JLL Shifting To An Investment Banking Model
https://commercialobserver.com/2024/03/jll-riguar…
Came across this commercial observer article yesterday. I’m a little interested in hearing what people think of this shift and how will it affect brokerage going forward. It seems like Eastdil does very well in IS and D/E because of their more IB leaning model and HFF had a similar structure too. I could definitely see a big part of this shift being driven by former HFF producers who want to rebuild what they had before but with a wide range of services like leasing and property management.
That sounds a whole lot like a meaningless circle jerk among JLL corporate executives.
Aka "You're not allowed to be a star even if you deserve to be based on your production. The company comes first."
Large brokerages have worked like that forever. Even 10+ years ago, the brokerage I worked for was broken down by coverage areas.
Every company uses data-driven technology. It's 2024.
"This star broker thing really gives them all of the power. We're going to make sure the kids coming up work long hours per week without any hope of becoming a star so the corporate overlords keep the power."
Agreed on all counts! I wonder if they blew each other after interviewing for the article.
Corporate leaders at brokerage firms are so tone-deaf. They just get in the way
Imagine having your head up your ass this much.
Peter is such a tool.
what is the difference? I understand legitimate REIB with balance sheet capabilities vs brokerage. I do not understand what people mean by calling HFF, Eastdil, etc “IB”.
Selling buildings is selling buildings, same with D/E services. For example Eastdil is good where I’m at but also do the same exact thing as every other brokerage in my market.
Genuinely curious if there’s any differentiation. Maybe I’m wrong but seems like JLL are just switching terminology around to further appeal to institutional investors.
Just terminology. It means absolutely nothing. They’re doing it for institutional investors and also to trick juniors into thinking they’re going into “banking” so they’re willing to take garbage pay
Eastdil has an M&A advisory practice which is separate from investment sales.
Eastdil has an M&A advisory practice which is separate from investment sales.
So does CBRE
I don’t understand. What’s the goal here for JLL? Was their business suffering so much from all the “star power”?
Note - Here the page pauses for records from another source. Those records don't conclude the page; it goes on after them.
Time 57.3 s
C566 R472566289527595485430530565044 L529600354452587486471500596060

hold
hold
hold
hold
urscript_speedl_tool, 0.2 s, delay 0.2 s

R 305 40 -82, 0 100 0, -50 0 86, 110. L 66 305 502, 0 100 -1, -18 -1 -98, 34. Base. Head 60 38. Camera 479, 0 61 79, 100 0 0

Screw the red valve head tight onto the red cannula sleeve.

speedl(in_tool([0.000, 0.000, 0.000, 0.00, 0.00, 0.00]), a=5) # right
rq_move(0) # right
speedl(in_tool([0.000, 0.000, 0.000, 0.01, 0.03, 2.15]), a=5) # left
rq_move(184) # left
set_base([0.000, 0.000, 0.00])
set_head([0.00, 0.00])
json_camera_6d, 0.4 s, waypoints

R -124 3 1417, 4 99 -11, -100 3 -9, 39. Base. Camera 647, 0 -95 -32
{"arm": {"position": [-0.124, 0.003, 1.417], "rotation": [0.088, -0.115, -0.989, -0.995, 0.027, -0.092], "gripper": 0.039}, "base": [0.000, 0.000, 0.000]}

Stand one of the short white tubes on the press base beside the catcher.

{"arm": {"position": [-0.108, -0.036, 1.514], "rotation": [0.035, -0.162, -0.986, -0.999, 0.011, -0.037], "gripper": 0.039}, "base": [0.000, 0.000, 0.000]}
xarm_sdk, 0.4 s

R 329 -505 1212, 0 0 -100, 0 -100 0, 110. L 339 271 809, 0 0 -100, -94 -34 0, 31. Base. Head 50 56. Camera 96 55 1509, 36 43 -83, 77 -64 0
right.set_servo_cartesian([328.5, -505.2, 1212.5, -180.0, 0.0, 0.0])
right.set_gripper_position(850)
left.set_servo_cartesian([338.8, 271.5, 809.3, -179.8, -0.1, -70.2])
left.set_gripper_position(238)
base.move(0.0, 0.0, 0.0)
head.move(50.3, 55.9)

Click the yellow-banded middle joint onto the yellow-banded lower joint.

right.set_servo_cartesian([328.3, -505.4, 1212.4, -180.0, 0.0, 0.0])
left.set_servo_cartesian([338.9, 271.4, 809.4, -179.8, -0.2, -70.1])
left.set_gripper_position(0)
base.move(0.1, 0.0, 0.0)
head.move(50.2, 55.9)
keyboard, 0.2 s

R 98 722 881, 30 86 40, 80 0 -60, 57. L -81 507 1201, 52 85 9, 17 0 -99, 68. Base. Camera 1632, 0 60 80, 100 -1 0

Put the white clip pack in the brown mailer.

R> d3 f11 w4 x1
They want to be Eastdil so badly 😂
I never got the banking thing even at Eastdil, it's real estate it's not that complex and you aren't doing the lords work. You're working as a middleman for deals. Crazy the mindset some people at top schools and top firms have about their job and prestige in real estate.
Funny to hear analysts at top firms like BGO, Two Sigma, PGIM, others with their tech enabled platforms and quantitative methods closing on small walkups or $40mm industrial deals then you go to a small, entrepreneurial firm with less pedigree that is doing the same thing and may have a portfolio of 50-100 properties with low debt making actual money.
This article made me never want to use JLL again lmao
Juniors are gonna get shafted on pay at JLL regardless of how they market themselves which really sucks. It’s 2024, analyst pay shouldn’t be between 60 and 80k and interns shouldn’t be comped at 20 an hour. Not asking for an industry topping comp package but something in line with the rest of the industry would be nice.
I understand RE banking wanting to become more IB like (focus on increasing fee income- capital markets, syndications, treasury, servicing, etc and not just rely on the balance sheet) but when a brokerage wants to become more IB like, what exactly does that mean? Does anyone know?
They’d like to think of themselves that way, but this is all just lip service. This is like an apple calling itself an orange. What’s wrong with just trying to be a great brokerage? It’s two entirely different business models.
The best teams at big brokerages already function like an investment bank, with a deep bench of analysts/associates, senior guys driving the BD, pooled bonuses, retainers/account work from institutional clients etc. But this wouldn’t work for 75% of teams.
After reading this again I’ve convinced myself that Riguardi arranged this piece to: a.) manage the Knakal fallout b.) lobby internally for a promotion and is trying to pump his own stock
Either way it seems disorganized and more like the personal musings of his brain rather than some broader strategy JLL’s rolling out
There may be a deep bench but it's real estate sales not investment banking, it's ridiculous they call it that to make it seem more sophisticated. Spot on with the apples and oranges comparison.
They want to be Eastdil so bad it hurts. That’s all I could gather from the article.
My favorite part was when the capital markets broker bragged about how he’ll now pick up the phone and talk to his colleague on the leasing side for leasing assumptions.
Bruh…is that really a new phenomenon for you?
This just reads as PR cope for losing Knakal
Side question, why do a good amount of JLL folk come off as dicks. I get the vibe that they think they’re better than others in the brokerage world. And yes, a lot of their people do very well but I don’t get the same vibe from the big competitors like CBRE.